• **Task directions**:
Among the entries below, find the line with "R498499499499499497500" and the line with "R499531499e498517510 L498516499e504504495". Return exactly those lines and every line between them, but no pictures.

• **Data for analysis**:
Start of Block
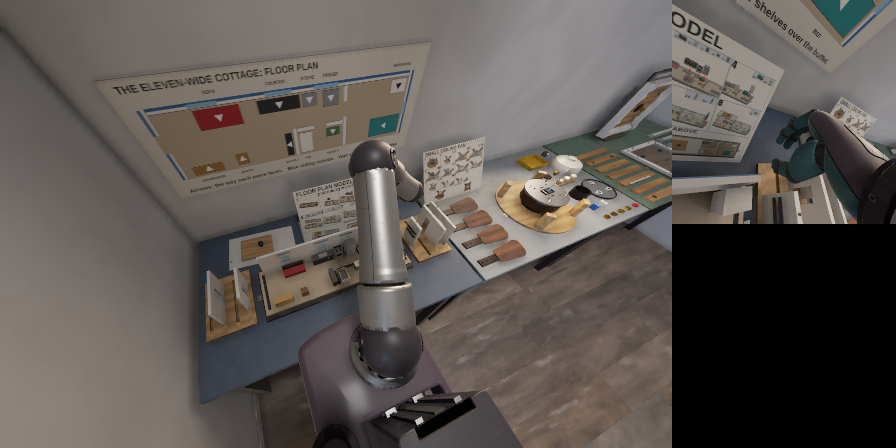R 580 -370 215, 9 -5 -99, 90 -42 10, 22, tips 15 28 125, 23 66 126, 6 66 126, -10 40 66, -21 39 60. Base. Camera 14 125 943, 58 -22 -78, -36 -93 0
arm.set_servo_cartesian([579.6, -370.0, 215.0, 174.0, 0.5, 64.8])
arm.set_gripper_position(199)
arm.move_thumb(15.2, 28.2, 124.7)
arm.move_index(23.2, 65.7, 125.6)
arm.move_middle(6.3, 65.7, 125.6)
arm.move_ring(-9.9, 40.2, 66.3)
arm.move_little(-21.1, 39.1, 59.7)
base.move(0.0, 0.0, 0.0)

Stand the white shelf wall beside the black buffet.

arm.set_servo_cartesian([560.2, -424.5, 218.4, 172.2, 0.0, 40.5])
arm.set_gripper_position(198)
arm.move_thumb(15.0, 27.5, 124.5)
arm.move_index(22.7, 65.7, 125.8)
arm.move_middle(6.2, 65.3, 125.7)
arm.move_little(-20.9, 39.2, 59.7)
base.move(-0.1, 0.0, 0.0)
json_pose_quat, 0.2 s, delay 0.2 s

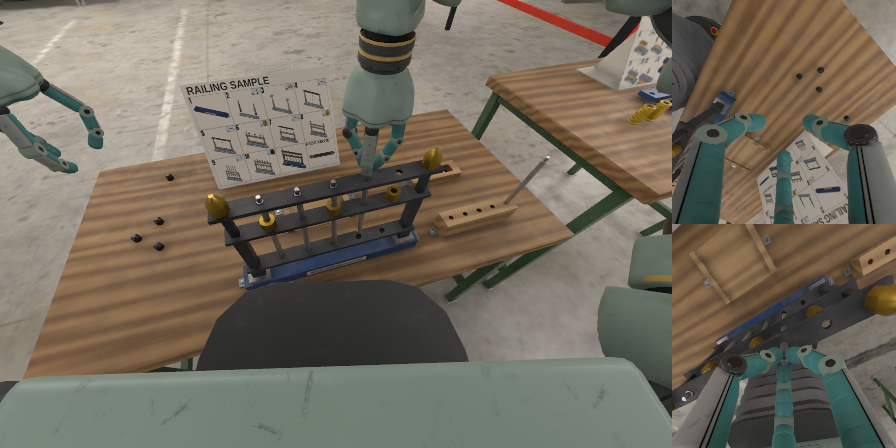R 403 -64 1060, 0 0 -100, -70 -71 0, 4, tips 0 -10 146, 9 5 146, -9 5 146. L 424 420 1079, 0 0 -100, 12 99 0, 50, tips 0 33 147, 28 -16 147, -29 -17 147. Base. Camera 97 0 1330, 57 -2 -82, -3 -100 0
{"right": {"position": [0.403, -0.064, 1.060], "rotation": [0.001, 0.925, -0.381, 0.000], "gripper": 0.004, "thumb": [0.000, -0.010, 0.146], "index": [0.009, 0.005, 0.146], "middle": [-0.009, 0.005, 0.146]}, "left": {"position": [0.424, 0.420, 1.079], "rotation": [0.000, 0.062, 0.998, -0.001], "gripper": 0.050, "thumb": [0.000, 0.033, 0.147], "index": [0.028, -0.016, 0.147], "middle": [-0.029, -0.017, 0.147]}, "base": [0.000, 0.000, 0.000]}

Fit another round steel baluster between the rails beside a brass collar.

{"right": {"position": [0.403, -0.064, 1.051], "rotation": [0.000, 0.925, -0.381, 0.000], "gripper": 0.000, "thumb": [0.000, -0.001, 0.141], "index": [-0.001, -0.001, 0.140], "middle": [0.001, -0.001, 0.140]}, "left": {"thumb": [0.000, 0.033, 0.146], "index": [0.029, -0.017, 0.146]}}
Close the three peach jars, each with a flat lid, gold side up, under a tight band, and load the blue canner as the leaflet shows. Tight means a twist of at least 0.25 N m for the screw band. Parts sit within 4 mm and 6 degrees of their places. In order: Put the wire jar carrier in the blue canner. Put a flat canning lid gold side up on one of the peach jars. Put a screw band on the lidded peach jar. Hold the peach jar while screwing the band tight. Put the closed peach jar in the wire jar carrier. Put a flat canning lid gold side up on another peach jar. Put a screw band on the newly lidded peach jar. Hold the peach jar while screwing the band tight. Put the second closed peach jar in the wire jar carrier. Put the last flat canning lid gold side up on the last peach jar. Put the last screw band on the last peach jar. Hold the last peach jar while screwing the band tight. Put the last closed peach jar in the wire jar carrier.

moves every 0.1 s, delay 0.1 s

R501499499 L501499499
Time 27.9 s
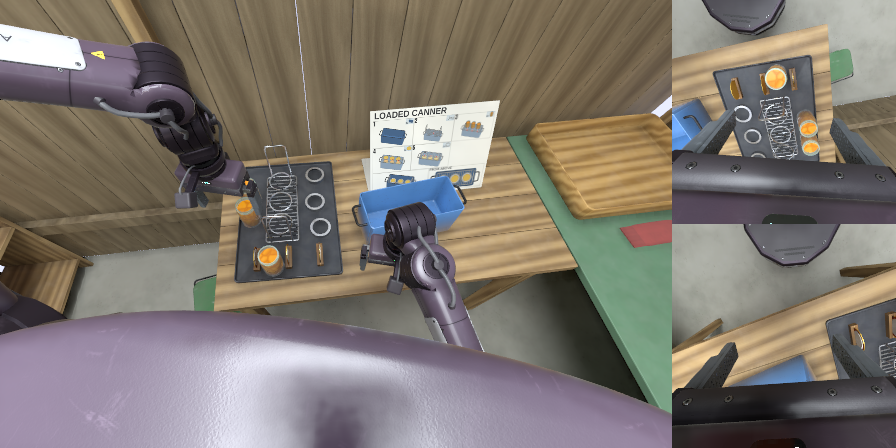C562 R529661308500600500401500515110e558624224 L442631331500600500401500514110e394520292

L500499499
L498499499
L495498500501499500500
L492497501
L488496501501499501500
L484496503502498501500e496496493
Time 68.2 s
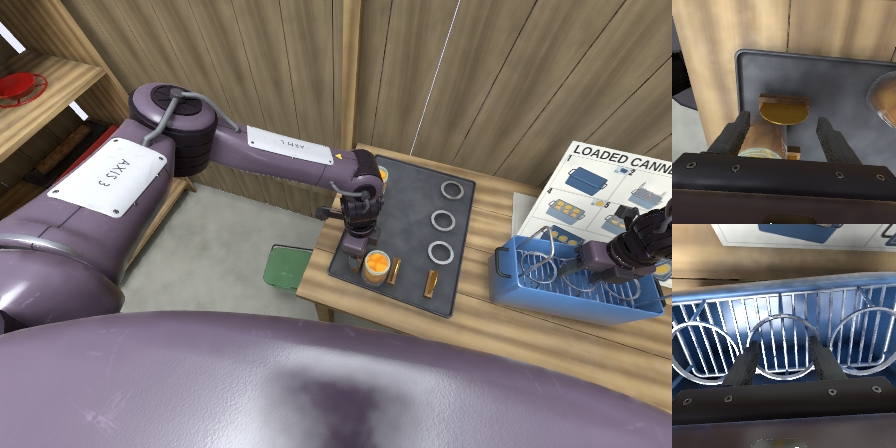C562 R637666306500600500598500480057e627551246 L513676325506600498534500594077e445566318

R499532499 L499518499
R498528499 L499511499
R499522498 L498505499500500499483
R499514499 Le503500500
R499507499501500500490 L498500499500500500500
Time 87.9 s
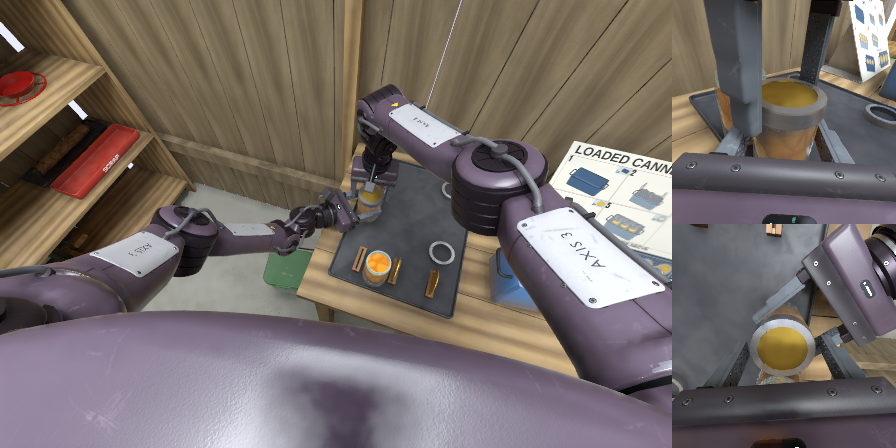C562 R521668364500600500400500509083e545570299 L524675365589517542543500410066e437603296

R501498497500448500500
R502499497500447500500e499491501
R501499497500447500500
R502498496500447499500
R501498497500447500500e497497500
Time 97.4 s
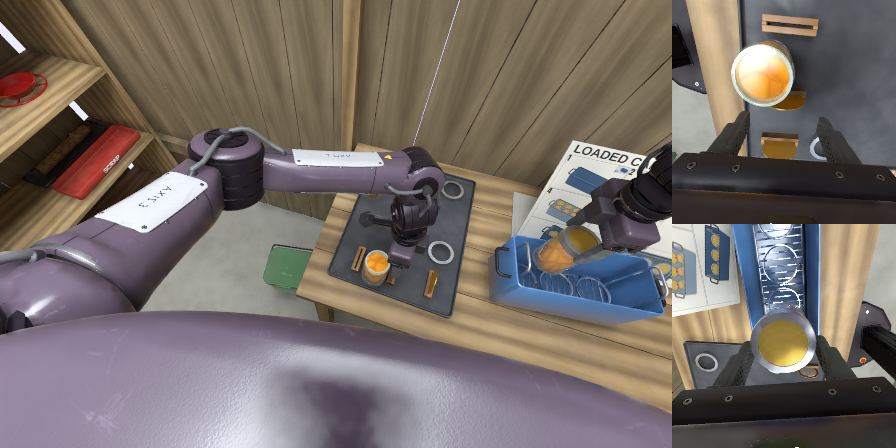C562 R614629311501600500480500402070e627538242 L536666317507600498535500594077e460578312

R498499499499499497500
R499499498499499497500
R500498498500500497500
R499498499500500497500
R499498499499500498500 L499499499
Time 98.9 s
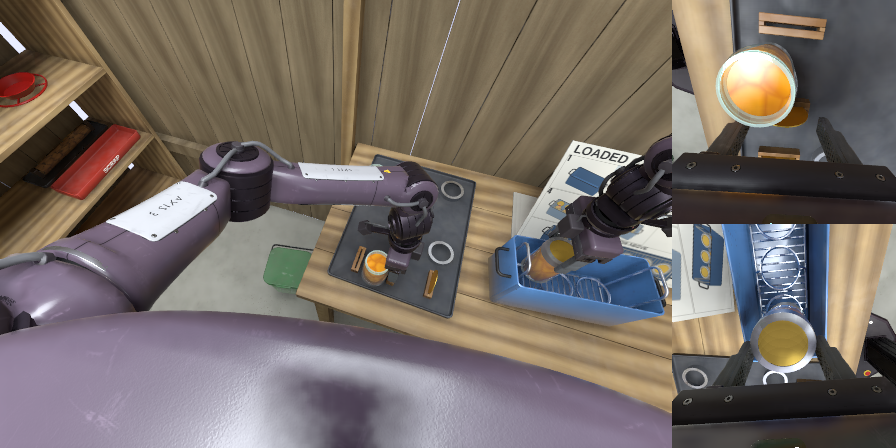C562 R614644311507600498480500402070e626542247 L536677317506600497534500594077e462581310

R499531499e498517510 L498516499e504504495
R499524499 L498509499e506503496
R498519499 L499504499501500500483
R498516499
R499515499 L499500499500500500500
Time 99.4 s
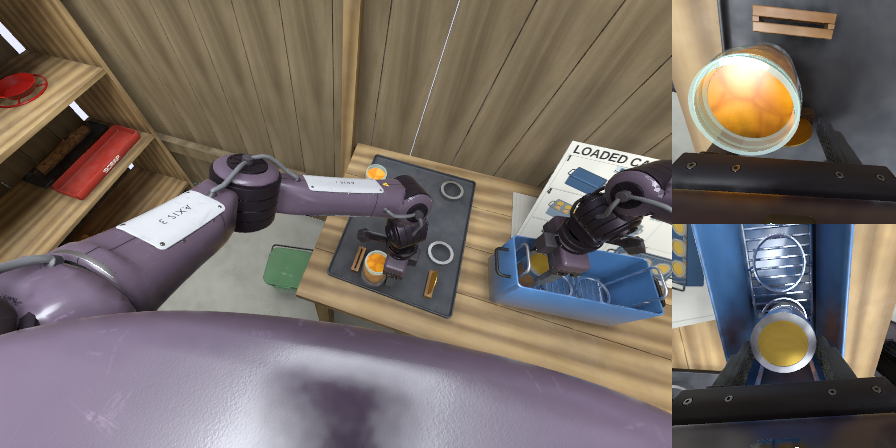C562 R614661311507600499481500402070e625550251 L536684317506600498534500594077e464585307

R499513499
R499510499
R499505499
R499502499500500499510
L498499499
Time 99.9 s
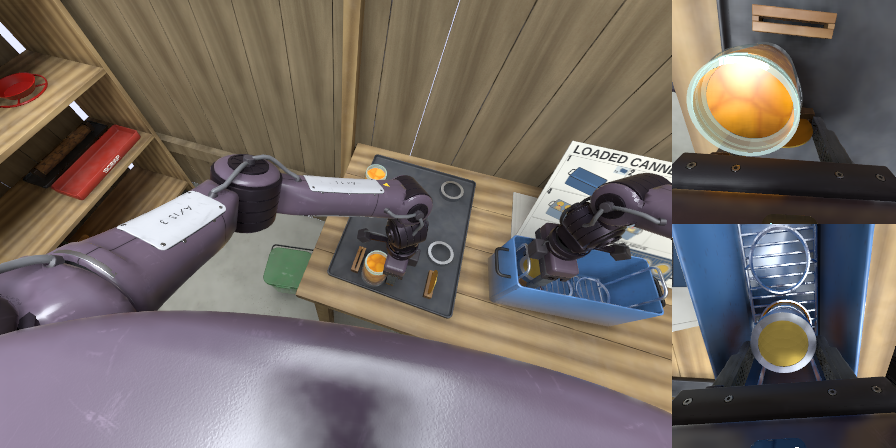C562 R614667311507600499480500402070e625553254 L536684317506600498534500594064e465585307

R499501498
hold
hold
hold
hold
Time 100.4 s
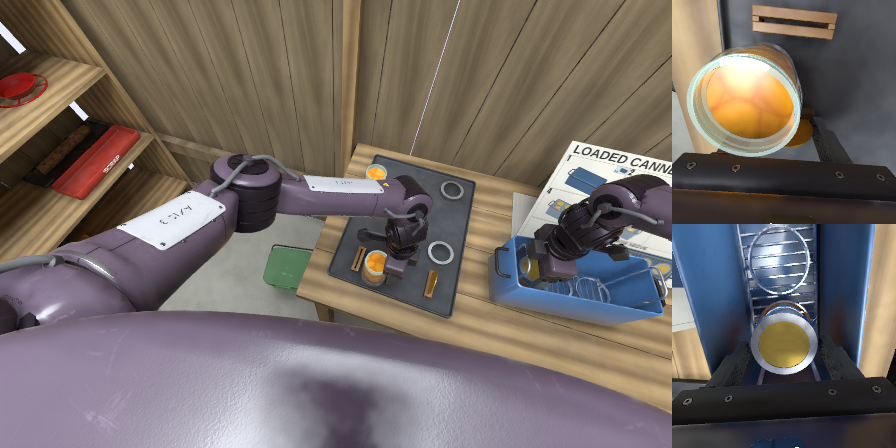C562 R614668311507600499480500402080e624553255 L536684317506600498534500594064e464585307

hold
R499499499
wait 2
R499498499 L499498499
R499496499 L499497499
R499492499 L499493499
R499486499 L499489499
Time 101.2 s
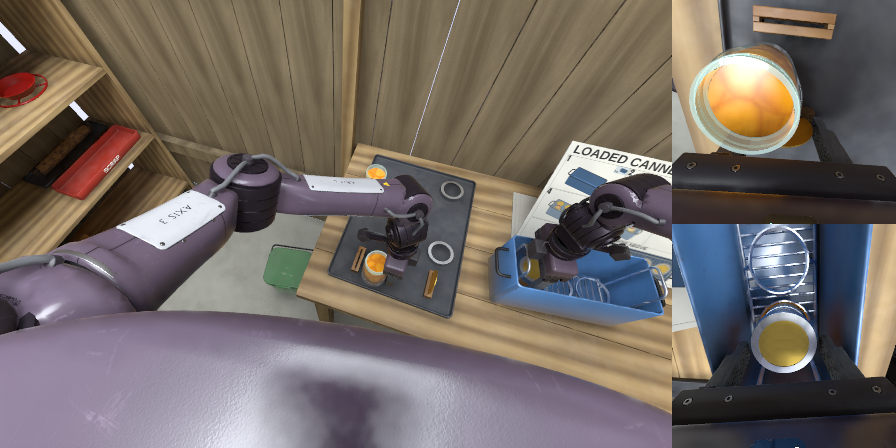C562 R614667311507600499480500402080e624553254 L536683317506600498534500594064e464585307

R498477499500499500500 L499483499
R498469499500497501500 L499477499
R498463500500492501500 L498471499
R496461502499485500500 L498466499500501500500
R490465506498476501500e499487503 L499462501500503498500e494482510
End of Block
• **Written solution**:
R498499499499499497500
R499499498499499497500
R500498498500500497500
R499498499500500497500
R499498499499500498500 L499499499
Time 98.9 s
C562 R614644311507600498480500402070e626542247 L536677317506600497534500594077e462581310

R499531499e498517510 L498516499e504504495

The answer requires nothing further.